Purpose : This study investigates an artificial intelligence (AI) assisted method to automatically identify and classify vitreous cells in uveitis with ultrahigh-resolution (UHR) optical coherence tomography (OCT). The immune system plays a major role in the inflammatory response; having a non-invasive tool to quantify different types of vitreous cells can be a game changer in uveitis care.

Methods : A 250-kHz retinal UHR-OCT prototype with 1.8 µm axial resolution (full-width-half-maximum in tissue) was used to image cells in vitro and in vivo. Leukocytes were separated from a human blood sample and sorted with a flow cytometer. Cell suspensions of neutrophils, lymphocytes, and monocytes were placed into cuvettes and imaged with OCT. A volumetric scan pattern (1 mm × 1 mm, 500 raster lines of 1000 axial scans each) was used. Custom-designed software algorithms were developed to automatically locate cells in the OCT volume as hyperreflective spots. For each cell, a 3-dimensional volume of 16×8×4 (axial × transverse × lateral) voxels, whose center matched the center of individual cells, were extracted from the OCT image. A lightweight convolutional neural network (CNN) model was developed to classify the types of inflammatory cells (details in a separate ARVO abstract). In the clinical study, the posterior vitreous of patients with panuveitis or posterior uveitis and active inflammation was imaged with OCT. Vitreous cells were detected and analyzed by the same automated software. The percentage composition of the vitreous inflammatory cells was estimated.

Results : Our study scanned three patients with posterior vitreous cells. One patient was diagnosed with Birdshot chorioretinopathy, one with chronic posterior uveitis, and the other one with chronic panuveitis. The CNN model detected predominantly lymphocytes (range 60.5% to 94.4%) in UHR-OCT images of the posterior vitreous for all three patients. These results aligned with the clinical information.
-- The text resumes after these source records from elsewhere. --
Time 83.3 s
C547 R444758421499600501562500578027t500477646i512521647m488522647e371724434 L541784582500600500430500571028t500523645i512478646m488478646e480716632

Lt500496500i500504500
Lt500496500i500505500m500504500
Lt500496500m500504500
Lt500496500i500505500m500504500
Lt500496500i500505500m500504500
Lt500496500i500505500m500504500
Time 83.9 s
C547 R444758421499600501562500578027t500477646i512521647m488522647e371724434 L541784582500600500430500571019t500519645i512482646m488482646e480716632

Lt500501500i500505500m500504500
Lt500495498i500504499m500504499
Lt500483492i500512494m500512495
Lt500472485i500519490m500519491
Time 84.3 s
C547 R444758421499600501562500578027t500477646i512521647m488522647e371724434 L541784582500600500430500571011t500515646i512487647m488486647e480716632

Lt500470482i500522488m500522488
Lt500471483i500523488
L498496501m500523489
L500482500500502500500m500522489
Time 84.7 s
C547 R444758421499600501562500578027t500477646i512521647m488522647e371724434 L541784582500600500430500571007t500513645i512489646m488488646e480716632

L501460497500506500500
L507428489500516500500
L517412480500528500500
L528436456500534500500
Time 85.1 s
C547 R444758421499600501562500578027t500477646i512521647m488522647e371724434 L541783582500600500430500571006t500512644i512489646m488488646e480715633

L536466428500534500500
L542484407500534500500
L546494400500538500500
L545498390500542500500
Conclusions : AI-assisted UHR-OCT objectively quantified and classified posterior inflammatory cells. It can provide a useful non-invasive diagnostic biomarker to aid uveitis treatment decisions, understand the clinical course of diseases, and follow patients over time. Future studies are needed to investigate this method with a larger patient sample size and more uveitis disease diversity.

This abstract was presented at the 2024 ARVO Imaging in the Eye Conference, held in Seattle, WA, May 4, 2024.